Face à la crise mondiale de l’eau, l’ONU appelle à davantage de coopération

22 mars 2019

L’accès à une eau salubre est un droit fondamental dont sont toujours privées 2,1 milliards de personnes, alertent les Nations Unies à l’occasion de la Journée mondiale de l’eau qui est célébrée chaque année le 22 mars.

L’eau est essentielle à la survie et, avec l’assainissement, aide à protéger le public et la salubrité de l’environnement. Nos corps, nos villes, nos industries, notre agriculture et nos écosystèmes en sont tous tributaires.

« L’accès à l’eau est un droit fondamental. Personne ne doit en être privé. La Journée mondiale de l’eau est l’occasion de défendre le droit de chacun et de ne laisser personne de côté », a déclaré vendredi le Secrétaire général de l’ONU, António Guterres, dans un message publié pour la journée.

2,1 milliards de personnes vivent aujourd’hui sans avoir accès à de l’eau salubre. Un accès dont elles sont privées du fait de leur situation économique, de leur sexe, de leur origine ethnique, de leur religion ou de leur âge.

Des demandes croissantes, associées à une mauvaise gestion, augmentent le stress hydrique dans bon nombre de régions du monde.

Les changements climatiques contribuent à cette pression de façon dramatique. D’ici à 2030, quelque 700 millions de personnes dans le monde pourraient être contraintes de se déplacer du fait d’une pénurie d’eau aggravée.

« Il nous faut encourager la coopération pour résoudre la crise mondiale de l’eau et accroître la résilience face aux effets des changements climatiques, afin que chacun ait accès à l’eau, notamment les plus vulnérables d’entre nous », a souligné M. Guterres. « Ces mesures sont fondamentales pour garantir un avenir plus pacifique et plus prospère ».

Pour le chef de l’ONU, l’humanité doit d’atteindre les objectifs de développement durable, en valorisant et protégeant les « ressources vitales » en eau et en veillant à les gérer de manière inclusive, afin de les protéger et de les utiliser de manière durable, pour le bienfait de tous.

Dans les conflits, les enfants premières victimes du manque d’eau salubre et d’assainissement (UNICEF)

Dans les situations d’urgence complexes telles que les conflits, les enfants sont souvent les premières victimes du manque ou de l’absence d’eau salubre et d’assainissement, fait remarquer le Fonds des Nations Unies pour l’enfance (UNICEF).

Dans les conflits prolongés, les enfants de moins de 15 ans sont, en moyenne, près de trois fois plus susceptibles de mourir d’une maladie diarrhéique liée à une eau insalubre et à un manque d’assainissement que des effets directs de la violence induite par un conflit ou une guerre. Les plus jeunes subissent encore plus les effets de l’insalubrité de l’eau et du manque d’assainissement et d’hygiène : les enfants de moins de 5 ans ont 20 fois plus de risques de mourir d’une maladie diarrhéique que de la violence.
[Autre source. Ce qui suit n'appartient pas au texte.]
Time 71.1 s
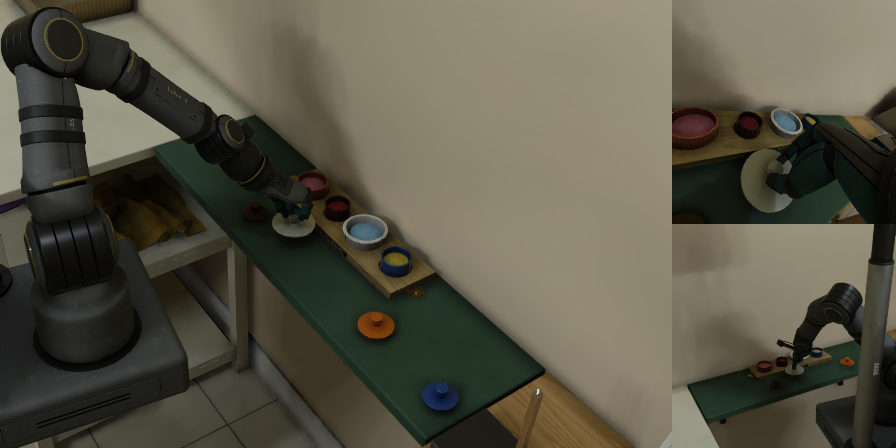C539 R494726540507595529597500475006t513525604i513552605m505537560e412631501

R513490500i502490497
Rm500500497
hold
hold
« Durant ces conflits – et dans d’autres situations d’urgence – la mise en place de mesures rapides, globales et sûres d’approvisionnement en eau et d’assainissement est une question de vie ou de mort », alerte l’UNICEF dans un communiqué de presse.

« Malheureusement, trop souvent, les interventions d’urgence manquent de ressources, dépendent de systèmes précaires d’approvisionnement en eau et d’assainissement, et se retrouvent dans l’incapacité de répondre à des besoins complexes », a déploré l’agence onusienne.

L’UNICEF exhorte les gouvernements, les partenaires et les parties aux conflits à développer le secteur de d’eau salubre, d’assainissement et d’hygiène (EAH) afin qu’il fournisse de manière systématique et prévisible des services d’excellente qualité en matière d’eau et d’assainissement dans les situations d’urgence.

L’agence onusienne appelle également à associer les interventions humanitaires d’importance vitale au développement de systèmes d’eau et d’assainissement durables pour tous. Elle demande aux belligérants de cesser de prendre pour cible les infrastructures d’approvisionnement en eau et d’assainissement ainsi que leur personnel.